Anamnesis
Varón de 55 años sin alergias conocidas ni antecedentes médico-quirúrgicos relevantes salvo diabetes mellitus tipo II en tratamiento con antidiabéticos orales e insulina. Consulta en noviembre de 2011 por un cuadro de 3 meses de dolor en el hemitórax derecho irradiado hacia el hipocondrio ipsilateral y el epigastrio sin relación con la ingesta ni con los esfuerzos.

Examen físico
ECOG-PS 0. Consciente y orientado. Bien nutrido e hidratado. Auscultación cardiopulmonar sin alteraciones destacables. Abdomen blando y depresible, no doloroso a la palpación, sin palparse masas ni visceromegalias.
Extremidades inferiores sin alteraciones.

Pruebas complementarias
- Se inicia el estudio mediante gastroscopia, que objetiva una lesión proliferativa de aspecto neoplásico abarcando la incisura y la cara anterior del antro, y que alcanza parte de la curvatura mayor, sobre la que se realiza una biopsia, siendo la anatomía patológica de adenocarcinoma de tipo difuso.
- Se realiza además una TC, apreciando una zona de realce de contraste a nivel del cuerpo gástrico con una extensión de unos 5 cm. Además, se objetivan numerosas adenopatías de aspecto patológico tanto a nivel locorregional como a distancia en la región retroperitoneal.
- Se confirma la extensión metastásica mediante PET y ecoendoscopia. La ecoendoscopia objetiva pequeñas adenopatías subcentimétricas sospechosas en la zona del tronco celíaco, sobre las que se realiza una punción con aguja fina, con resultado anatomopatológico de infiltración por adenocarcinoma.

Diagnóstico
En resumen, es diagnosticado en diciembre de 2011 de un adenocarcinoma gástrico de tipo difuso cT3 N2 M1 por adenopatías retroperitoneales. Se realiza determinación de Her2, que es negativa.

Tratamiento
Inicia tratamiento de primera línea de quimioterapia paliativa según esquema EOX, objetivándose respuesta parcial tras 3 ciclos y respuesta completa tras 6. En enero de 2013, tras un intervalo libre de progresión de 8 meses, se constata progresión en forma de adenopatías mediastínicas y peritronco celíaco, así como la aparición de un nódulo suprarrenal derecho. Se propone una segunda línea de quimioterapia con esquema docetaxel 75 mg/m2 trisemanal entre enero y marzo 2013, del que recibe 3 ciclos, objetivándose progresión de la enfermedad a nivel ganglionar y dudosamente a nivel óseo en abril de 2013. En ese momento inicia una tercera línea de quimioterapia con esquema irinotecán 150 mg/m2 quincenal entre abril y septiembre de 2013, tras 6 ciclos presenta respuesta parcial y tras 12 respuesta completa de la enfermedad ganglionar y suprarrenal, describiéndose a nivel hepático únicamente una disminución difusa de la densidad compatible con esteatosis.

Evolución
A las 2 semanas de finalizar el tratamiento el paciente consulta por dolor en el hombro, el hemitórax y el hipocondrio derecho, errático, sin relación con los movimientos y que se alivia parcialmente con analgesia.
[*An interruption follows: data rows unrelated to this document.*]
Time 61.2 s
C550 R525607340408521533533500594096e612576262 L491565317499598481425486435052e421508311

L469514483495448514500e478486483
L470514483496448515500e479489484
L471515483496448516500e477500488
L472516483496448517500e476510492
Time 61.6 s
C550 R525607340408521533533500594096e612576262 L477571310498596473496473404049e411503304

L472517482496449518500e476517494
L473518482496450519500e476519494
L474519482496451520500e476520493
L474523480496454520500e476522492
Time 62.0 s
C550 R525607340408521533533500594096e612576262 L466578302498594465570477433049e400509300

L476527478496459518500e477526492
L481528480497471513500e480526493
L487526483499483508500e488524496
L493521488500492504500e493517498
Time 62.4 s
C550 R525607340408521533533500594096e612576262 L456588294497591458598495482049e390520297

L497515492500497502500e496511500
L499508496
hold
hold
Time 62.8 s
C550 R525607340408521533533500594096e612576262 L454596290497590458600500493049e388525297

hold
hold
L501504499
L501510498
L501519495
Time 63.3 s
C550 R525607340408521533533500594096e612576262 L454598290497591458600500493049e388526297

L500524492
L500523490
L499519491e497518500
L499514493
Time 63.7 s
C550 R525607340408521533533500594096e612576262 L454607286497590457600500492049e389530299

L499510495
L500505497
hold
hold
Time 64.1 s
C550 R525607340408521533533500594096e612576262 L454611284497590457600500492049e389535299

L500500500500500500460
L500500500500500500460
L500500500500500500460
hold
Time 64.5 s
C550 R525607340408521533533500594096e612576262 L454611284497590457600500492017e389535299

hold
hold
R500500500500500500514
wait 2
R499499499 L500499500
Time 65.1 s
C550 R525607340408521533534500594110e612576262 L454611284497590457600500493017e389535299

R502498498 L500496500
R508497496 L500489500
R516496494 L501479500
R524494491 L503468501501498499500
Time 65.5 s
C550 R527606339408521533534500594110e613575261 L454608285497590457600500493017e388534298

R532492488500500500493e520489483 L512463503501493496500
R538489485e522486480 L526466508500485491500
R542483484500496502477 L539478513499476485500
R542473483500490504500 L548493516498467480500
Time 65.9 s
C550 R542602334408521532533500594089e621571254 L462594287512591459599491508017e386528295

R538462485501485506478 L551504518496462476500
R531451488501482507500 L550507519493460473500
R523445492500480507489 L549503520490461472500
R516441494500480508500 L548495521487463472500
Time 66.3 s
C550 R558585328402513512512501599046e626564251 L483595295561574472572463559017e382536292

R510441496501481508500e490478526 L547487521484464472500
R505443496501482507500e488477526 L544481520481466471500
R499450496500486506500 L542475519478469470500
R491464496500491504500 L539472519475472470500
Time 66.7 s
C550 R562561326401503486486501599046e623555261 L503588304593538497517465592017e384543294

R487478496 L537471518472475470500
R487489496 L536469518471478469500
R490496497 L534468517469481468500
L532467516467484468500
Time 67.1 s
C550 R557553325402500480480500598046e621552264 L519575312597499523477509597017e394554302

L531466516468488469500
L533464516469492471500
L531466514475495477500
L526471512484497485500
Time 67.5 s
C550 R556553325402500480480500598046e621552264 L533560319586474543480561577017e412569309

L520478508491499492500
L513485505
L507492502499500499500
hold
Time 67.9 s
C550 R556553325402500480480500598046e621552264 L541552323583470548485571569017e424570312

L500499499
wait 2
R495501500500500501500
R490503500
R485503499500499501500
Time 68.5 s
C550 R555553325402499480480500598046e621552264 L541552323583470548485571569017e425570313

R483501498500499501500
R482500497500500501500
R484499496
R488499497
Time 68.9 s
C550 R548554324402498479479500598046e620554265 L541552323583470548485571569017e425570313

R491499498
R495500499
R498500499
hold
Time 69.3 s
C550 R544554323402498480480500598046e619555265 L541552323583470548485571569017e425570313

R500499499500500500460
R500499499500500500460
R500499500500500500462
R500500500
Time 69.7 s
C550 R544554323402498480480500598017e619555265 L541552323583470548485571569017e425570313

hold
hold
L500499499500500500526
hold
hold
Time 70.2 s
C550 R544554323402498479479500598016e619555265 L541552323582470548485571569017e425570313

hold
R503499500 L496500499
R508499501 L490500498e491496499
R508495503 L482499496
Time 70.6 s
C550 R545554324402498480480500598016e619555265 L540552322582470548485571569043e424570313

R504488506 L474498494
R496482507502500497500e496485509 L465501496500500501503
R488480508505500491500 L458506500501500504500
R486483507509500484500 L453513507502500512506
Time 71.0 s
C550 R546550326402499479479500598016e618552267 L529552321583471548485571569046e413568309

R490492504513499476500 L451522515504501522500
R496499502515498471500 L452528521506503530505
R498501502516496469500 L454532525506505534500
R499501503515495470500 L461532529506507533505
Debido a la persistencia del cuadro clínico es hospitalizado en octubre de 2013. En ese momento, en la exploración física destaca hepatomegalia de 3 cm dolorosa a la palpación, y en la analítica presenta alteración de las pruebas de función hepática consistente en hipertransaminemia y colostasis disociada. Se realizan una ecografía abdominal, en la que no se objetivan alteraciones salvo cambios compatibles con esteatosis hepática, y una TC que describe un derrame pleural bilateral, una disminución de calibre de las venas suprahepáticas y de la vena cava en su porción intrahepática, así como también disminución del calibre de la vena porta derecha y edema periportal. Se objetiva además un hígado heterogéneo, observándose áreas de mayor densidad en la periferia de los segmentos VIII y II que sugieren alteraciones de la perfusión hepática y áreas de hipodensidad que afectan al lóbulo caudado rodeando la vena cava en su trayecto intrahepático en probable relación con áreas de necrosis hepática; los hallazgos en el contexto clínico del paciente son compatibles con enfermedad venoclusiva hepática o síndrome de Budd-Chiari. Inicialmente se instaura tratamiento anticoagulante con HBPM y analgesia, a pesar de lo cual el paciente evoluciona desfavorablemente con empeoramiento de la función hepática. Se desestiman otras medidas invasivas distintas del manejo médico conservador, dado el pronóstico y el escaso margen terapéutico oncológico posterior. El paciente fallece tras 2 semanas de ingreso, en noviembre de 2013.